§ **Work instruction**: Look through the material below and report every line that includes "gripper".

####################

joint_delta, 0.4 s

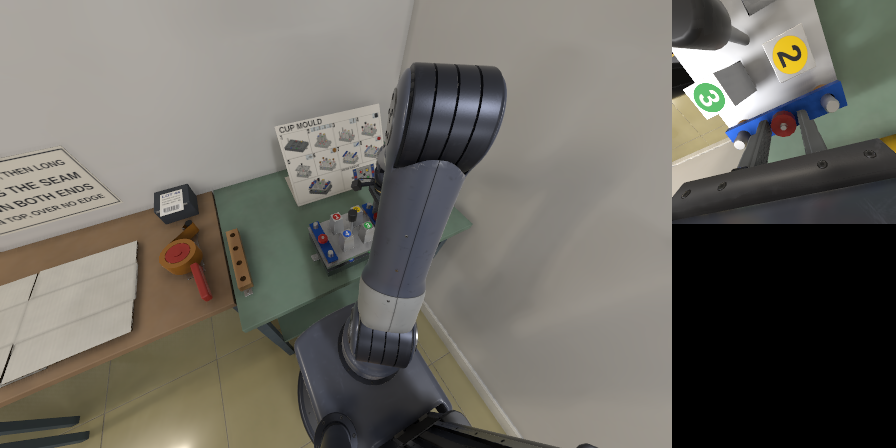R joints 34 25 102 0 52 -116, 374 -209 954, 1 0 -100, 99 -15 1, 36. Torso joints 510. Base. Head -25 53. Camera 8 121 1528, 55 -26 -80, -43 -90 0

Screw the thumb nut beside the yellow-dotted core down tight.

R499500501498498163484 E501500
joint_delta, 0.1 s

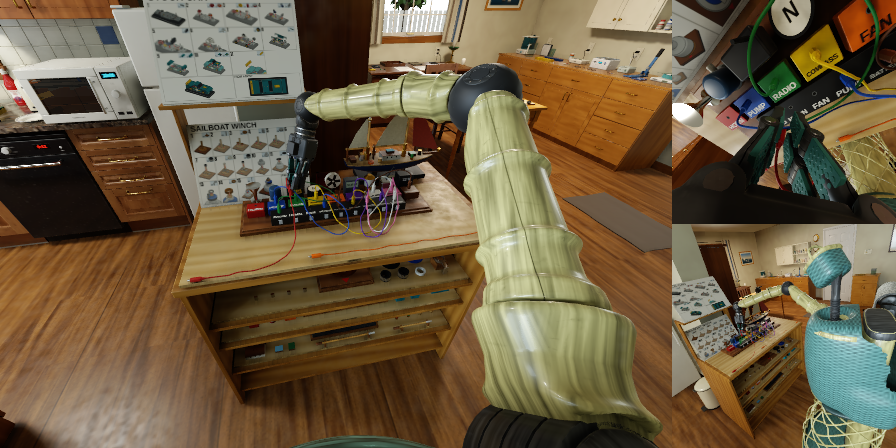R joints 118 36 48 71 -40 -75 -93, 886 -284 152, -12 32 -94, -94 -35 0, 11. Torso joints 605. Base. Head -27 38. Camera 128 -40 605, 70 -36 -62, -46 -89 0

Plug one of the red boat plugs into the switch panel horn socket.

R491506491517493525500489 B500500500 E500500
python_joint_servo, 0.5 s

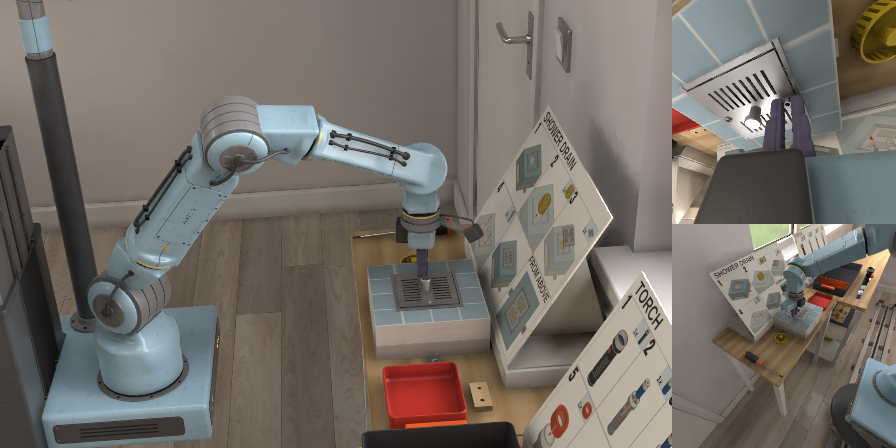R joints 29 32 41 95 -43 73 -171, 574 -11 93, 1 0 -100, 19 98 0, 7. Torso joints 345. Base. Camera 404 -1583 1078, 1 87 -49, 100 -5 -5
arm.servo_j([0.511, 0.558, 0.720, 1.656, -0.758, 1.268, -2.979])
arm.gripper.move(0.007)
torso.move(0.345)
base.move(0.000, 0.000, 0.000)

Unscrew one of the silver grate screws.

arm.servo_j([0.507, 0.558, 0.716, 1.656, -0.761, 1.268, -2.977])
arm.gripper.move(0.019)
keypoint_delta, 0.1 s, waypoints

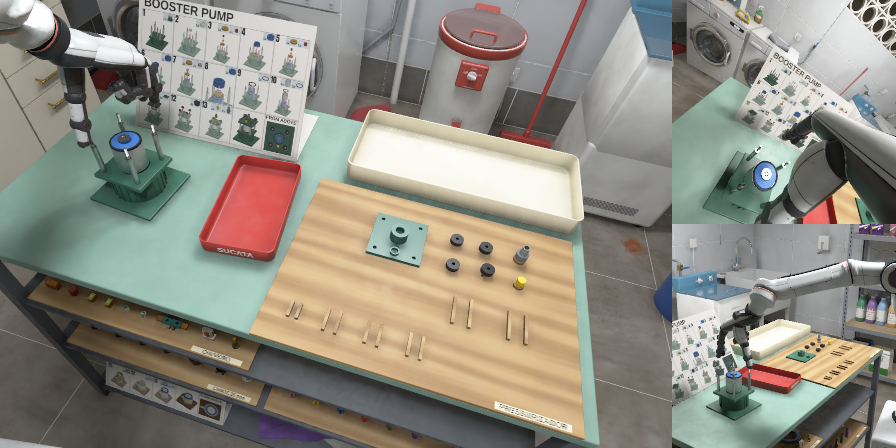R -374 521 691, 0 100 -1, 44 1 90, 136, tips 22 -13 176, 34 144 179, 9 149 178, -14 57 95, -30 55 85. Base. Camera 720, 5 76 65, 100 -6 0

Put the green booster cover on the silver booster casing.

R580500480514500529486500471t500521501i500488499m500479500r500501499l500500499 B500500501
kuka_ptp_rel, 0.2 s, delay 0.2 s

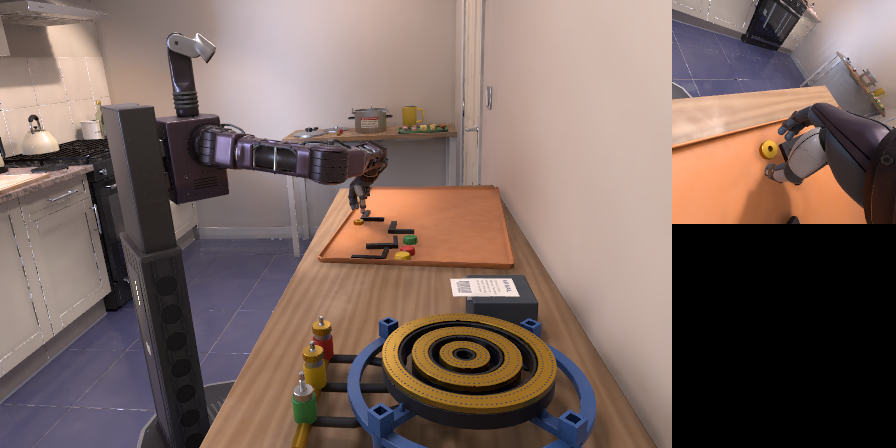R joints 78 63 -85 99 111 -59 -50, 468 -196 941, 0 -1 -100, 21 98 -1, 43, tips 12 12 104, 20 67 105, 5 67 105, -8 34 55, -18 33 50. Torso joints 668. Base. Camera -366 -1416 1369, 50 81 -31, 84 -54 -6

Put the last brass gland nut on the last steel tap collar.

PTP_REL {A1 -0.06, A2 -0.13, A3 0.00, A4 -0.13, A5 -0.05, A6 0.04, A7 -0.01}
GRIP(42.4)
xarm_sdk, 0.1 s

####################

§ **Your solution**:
arm.gripper.move(0.007)
arm.gripper.move(0.019)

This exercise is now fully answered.